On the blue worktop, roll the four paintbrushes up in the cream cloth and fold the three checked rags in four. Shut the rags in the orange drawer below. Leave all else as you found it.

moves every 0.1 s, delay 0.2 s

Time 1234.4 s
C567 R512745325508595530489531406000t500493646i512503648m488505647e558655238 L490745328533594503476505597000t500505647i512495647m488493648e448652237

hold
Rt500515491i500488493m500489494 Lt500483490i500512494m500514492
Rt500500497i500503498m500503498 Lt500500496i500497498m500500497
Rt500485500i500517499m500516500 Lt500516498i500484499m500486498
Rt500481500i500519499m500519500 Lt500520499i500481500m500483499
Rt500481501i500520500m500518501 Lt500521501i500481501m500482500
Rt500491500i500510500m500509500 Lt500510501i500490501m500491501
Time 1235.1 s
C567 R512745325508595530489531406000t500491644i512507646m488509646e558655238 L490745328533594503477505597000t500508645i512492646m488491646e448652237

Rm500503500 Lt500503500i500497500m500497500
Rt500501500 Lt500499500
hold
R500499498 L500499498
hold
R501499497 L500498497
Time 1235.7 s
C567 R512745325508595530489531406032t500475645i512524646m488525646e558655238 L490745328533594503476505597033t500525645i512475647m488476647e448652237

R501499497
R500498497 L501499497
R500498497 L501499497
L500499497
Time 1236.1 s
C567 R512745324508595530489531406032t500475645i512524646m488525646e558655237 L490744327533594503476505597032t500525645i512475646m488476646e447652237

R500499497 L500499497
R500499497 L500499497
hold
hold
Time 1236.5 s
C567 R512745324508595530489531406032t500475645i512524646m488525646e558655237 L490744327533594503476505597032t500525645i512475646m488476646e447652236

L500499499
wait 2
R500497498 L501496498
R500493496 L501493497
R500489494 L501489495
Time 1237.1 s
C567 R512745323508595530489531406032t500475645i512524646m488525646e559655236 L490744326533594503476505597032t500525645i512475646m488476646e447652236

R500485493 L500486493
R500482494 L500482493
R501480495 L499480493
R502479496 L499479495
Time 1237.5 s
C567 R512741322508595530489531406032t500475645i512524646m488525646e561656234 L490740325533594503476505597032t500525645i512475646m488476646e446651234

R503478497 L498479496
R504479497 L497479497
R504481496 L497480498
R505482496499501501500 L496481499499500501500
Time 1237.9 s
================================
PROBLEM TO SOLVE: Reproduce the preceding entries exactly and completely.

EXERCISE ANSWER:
On the blue worktop, roll the four paintbrushes up in the cream cloth and fold the three checked rags in four. Shut the rags in the orange drawer below. Leave all else as you found it.

moves every 0.1 s, delay 0.2 s

Time 1234.4 s
C567 R512745325508595530489531406000t500493646i512503648m488505647e558655238 L490745328533594503476505597000t500505647i512495647m488493648e448652237

hold
Rt500515491i500488493m500489494 Lt500483490i500512494m500514492
Rt500500497i500503498m500503498 Lt500500496i500497498m500500497
Rt500485500i500517499m500516500 Lt500516498i500484499m500486498
Rt500481500i500519499m500519500 Lt500520499i500481500m500483499
Rt500481501i500520500m500518501 Lt500521501i500481501m500482500
Rt500491500i500510500m500509500 Lt500510501i500490501m500491501
Time 1235.1 s
C567 R512745325508595530489531406000t500491644i512507646m488509646e558655238 L490745328533594503477505597000t500508645i512492646m488491646e448652237

Rm500503500 Lt500503500i500497500m500497500
Rt500501500 Lt500499500
hold
R500499498 L500499498
hold
R501499497 L500498497
Time 1235.7 s
C567 R512745325508595530489531406032t500475645i512524646m488525646e558655238 L490745328533594503476505597033t500525645i512475647m488476647e448652237

R501499497
R500498497 L501499497
R500498497 L501499497
L500499497
Time 1236.1 s
C567 R512745324508595530489531406032t500475645i512524646m488525646e558655237 L490744327533594503476505597032t500525645i512475646m488476646e447652237

R500499497 L500499497
R500499497 L500499497
hold
hold
Time 1236.5 s
C567 R512745324508595530489531406032t500475645i512524646m488525646e558655237 L490744327533594503476505597032t500525645i512475646m488476646e447652236

L500499499
wait 2
R500497498 L501496498
R500493496 L501493497
R500489494 L501489495
Time 1237.1 s
C567 R512745323508595530489531406032t500475645i512524646m488525646e559655236 L490744326533594503476505597032t500525645i512475646m488476646e447652236

R500485493 L500486493
R500482494 L500482493
R501480495 L499480493
R502479496 L499479495
Time 1237.5 s
C567 R512741322508595530489531406032t500475645i512524646m488525646e561656234 L490740325533594503476505597032t500525645i512475646m488476646e446651234

R503478497 L498479496
R504479497 L497479497
R504481496 L497480498
R505482496499501501500 L496481499499500501500
Time 1237.9 s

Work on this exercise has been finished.